Bunu İslâmi tandanslı her hükümet gündeme getirdi.
1960 askeri ihtilal hükümeti de gündeme getirmiş ve sonuçta kala kala elimizde “alyans mahallesi “ denen Ankara ve çevresindeki asker lojmanları kalmıştı.
Bizde yetenek mi yok? Var. Bizde ne yok öyleyse?
Bizde iki şey yok: Birincisi birbirimize güven. İkincisi de örgütlenme. Hepsi budur. Bizde un var, şeker var, su var. Ama helva yoktur, özetle dersek. Eğer bu sorumuza kalıcı ve inandırıcı cevap arıyorsanız bakınız; Japon ve Amerikan profesörlerin yaşam öykülerine. Hadiseyi çözeceksiniz.
Konu çok basittir.
Maliye işlerinin çözüldüğü resmi ve sivil kurumlar.

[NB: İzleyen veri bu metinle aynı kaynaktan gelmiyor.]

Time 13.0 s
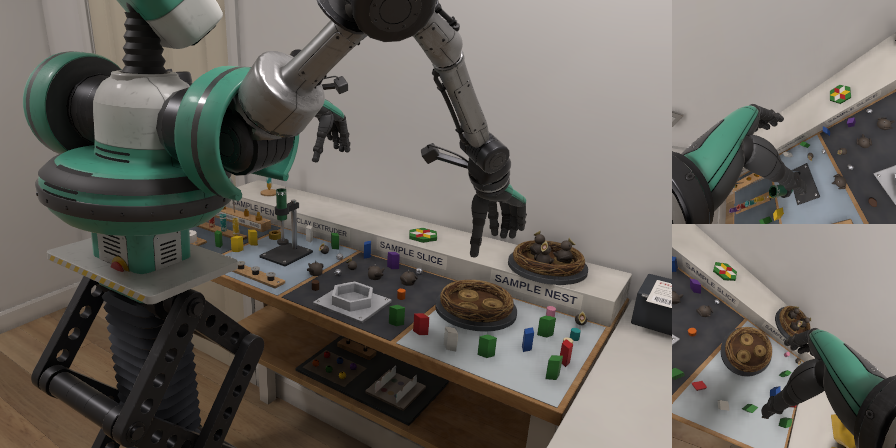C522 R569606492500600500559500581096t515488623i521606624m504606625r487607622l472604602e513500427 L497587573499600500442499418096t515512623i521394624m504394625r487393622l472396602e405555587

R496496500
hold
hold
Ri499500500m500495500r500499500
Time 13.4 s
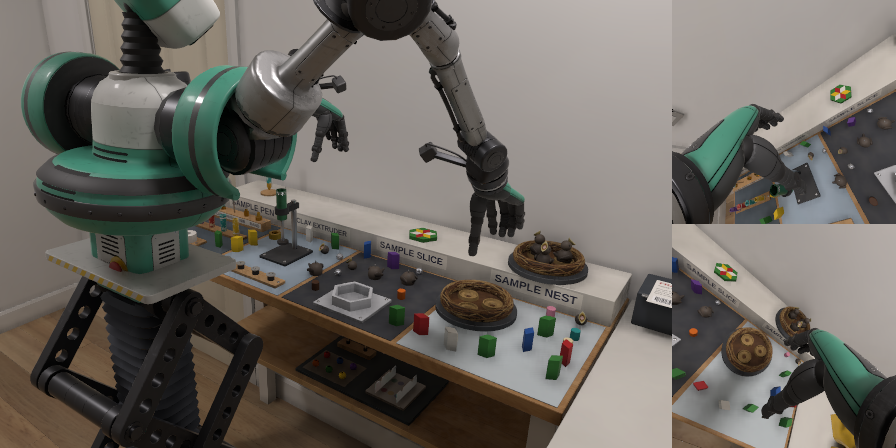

Akademik idarenin yürütüldüğü üniversite veya benzeri araştırma kurumu.
Elemanın temin edildiği aile ortamından genç.
Amerikalılar bunlara bile pek bakmıyor. Sadece Amerikan Ordusunda 2 yıl askerlik yapana bile istediği üniversitede doktora yapma hakkı tanımıştır. Kısacası kendine güveniyorsan sana güveniyorum diyor.
Japonlar şöyle çalışıyor. Birkere yurt dışına gidip de bir iş başarana kahraman gözüyle bakıyor toplumca destekleniyor. İkincisi konuyu seçtikten sonra çalışmak isteyene bir yıl opsiyonlu yani her yıl sonunda sorumlu olduğu hocaya akademik çalışmasından nüshalar göndererek bursun devamı için okey alıyor. Üçüncüsü mali sorumluluğu üstlenen kurum kendi adına yapılan çalışma sayesinde itibar kazanıyor ve üretimcirosunu yükseltiyor.

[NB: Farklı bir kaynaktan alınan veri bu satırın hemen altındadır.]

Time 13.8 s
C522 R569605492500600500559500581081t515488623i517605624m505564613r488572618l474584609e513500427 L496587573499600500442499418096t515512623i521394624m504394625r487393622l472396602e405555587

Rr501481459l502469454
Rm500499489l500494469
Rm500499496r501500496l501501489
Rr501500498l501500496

Adamlar üç elemanı bir araya getiriyor:
1. Paranın temin edildiği kurum.
2. İdari işleri yürütecek uzman kişi. (Öğretim elemanı vs.)

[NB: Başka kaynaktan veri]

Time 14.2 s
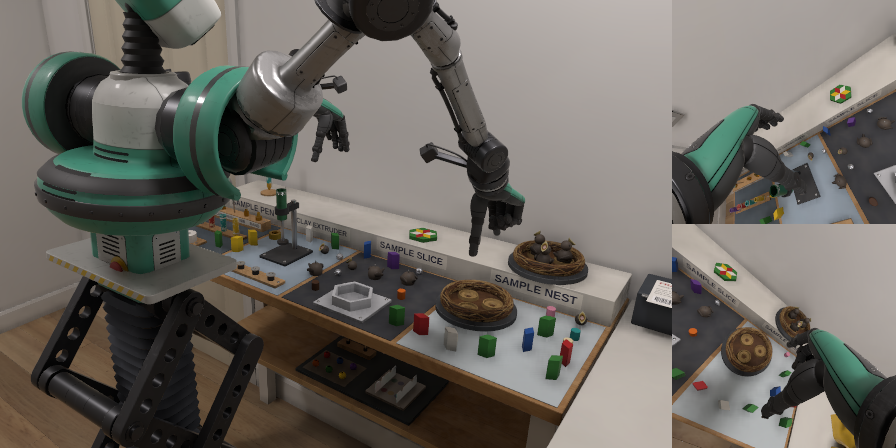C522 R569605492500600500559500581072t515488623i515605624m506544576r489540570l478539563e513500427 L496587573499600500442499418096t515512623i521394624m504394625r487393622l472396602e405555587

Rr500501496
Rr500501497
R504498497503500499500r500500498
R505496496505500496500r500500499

3. İhtiyacı olan resmi ve özel kurum.
Burada ana politika çerçevesini devlet veya Dışişleri Bakanlığı çiziyor. Esas komuta onlarda kalıyor. Şimdi daha da somutlaştıralım konuyu:
Türkiye; Afrika ülkelerinde gelecek 20 yılda ticari hacmini 100 milyar dolar yapacak. Hedefi böyle koyunca Dışşleri Bakanlığı alt yapıyı hazırlayacak akademik elemanların alanda nasıl nerede ve ne koşullarda çalışacağının esaslarını tespit ediyor. Dünyanın her yerinde en düşük burs aylık bin dolar seviyesinde düşünülüp üç bin dolara kadar hakkı olmak kaydıyla 4-6 yıla kadar uzayan doktora süreçlerindeki konuları şirketler ve kamu kurumlarıyla istişareden sonra tespit edip Türkiye üniversiteleri-Dış İşleri Bakanlığı ve Özel ve resmi kurumlar ayaklarının ortak belirlediği hedefler doğrultusunda üniversitelerden tespit edilen gençler alanlara yönlendiriliyor. Böylece sahada yani esas alanda çalışan gençler gerçek anlamda bilim üretiyorlar. Paris'te Şanzelize’de veya Londra’da Hayd Park’da sarı kızlara hava atarak Afrika veya Güneydoğu Asya üzerinde Avrupa lisanlarından devşirme jargon üreten züppeler üretimine son veriliyor.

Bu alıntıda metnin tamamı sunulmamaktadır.